I love that we played with poetry and games in the dark and prayed art over the news.  We didn’t flee from suffering and darkness in our world.  We didn’t leave God out of the mix.  J. the B.—our bug eating prophet cousin would have rolled with that.  Wesley the street preacher poet would have liked that too.    Truly it was Advent.  I think we even lit the death candle. 

This week’s  is a uncomfortable one—Judgment.  In Greek, the word for judgement literally means crisis—change. J.the B. and the prophets constantly call us to change—repentance is about crisis which is challenging at best.   

However all of these last things are good news and mercy.  I want to take them from the toxic theology that so many preach about them. 

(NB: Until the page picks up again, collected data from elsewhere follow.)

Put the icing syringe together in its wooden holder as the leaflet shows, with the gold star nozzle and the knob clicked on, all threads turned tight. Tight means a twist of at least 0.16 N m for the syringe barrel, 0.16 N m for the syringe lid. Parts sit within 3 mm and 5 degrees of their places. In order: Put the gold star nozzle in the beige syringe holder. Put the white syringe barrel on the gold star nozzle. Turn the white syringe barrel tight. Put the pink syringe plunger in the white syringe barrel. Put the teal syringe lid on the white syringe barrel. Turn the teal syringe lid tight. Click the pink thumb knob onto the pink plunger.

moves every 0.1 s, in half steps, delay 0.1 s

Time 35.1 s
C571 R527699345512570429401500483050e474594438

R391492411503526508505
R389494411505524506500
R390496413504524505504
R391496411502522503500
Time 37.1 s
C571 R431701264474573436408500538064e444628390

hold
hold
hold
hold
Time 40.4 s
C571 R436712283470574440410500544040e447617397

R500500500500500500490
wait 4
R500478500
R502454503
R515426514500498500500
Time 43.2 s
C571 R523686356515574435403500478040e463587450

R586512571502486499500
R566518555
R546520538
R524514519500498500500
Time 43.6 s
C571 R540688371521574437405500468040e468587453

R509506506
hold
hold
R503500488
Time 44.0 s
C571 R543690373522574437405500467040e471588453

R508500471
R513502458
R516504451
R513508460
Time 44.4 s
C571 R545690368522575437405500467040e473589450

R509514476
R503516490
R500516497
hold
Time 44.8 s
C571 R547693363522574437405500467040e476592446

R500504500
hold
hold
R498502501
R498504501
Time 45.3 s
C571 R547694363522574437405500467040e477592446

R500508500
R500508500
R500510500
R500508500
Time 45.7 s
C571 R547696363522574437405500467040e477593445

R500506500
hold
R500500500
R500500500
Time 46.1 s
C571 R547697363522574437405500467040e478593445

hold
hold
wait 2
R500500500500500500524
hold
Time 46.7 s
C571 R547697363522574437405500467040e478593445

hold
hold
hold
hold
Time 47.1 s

Death is forever changed by Jesus’s coming into the world:  his dying and rising. Jesus’s Death is healing. Judgement is always for us.   Heaven is not pie in the sky by and by.  Heaven is HERE and now the ways we bring about compassion. Hell:  we devastate it—daily in our world— bring justice and hope.  Simple.  Hard to do. But simple.  The last four things are first.  

We are called to take on the darkness and be light bearers.  That’s Advent. 

Those are candles we light and remember in Advent as we wait and yup, it’s weird and dark.  So, we play and laugh with darkness and light.  

We are weird. Gloriously weird!

Bug eating cousins.  Street preachers.  Kids playing with darkness.   But you know what?  It sure beats Macy’s Mariah Carey and Consumermas...

I want to light the death candle, play in the darkness and be a quirky girl like Mary. 

Waiting for Jesus to be born.

Joy of every longing heart...   Amen.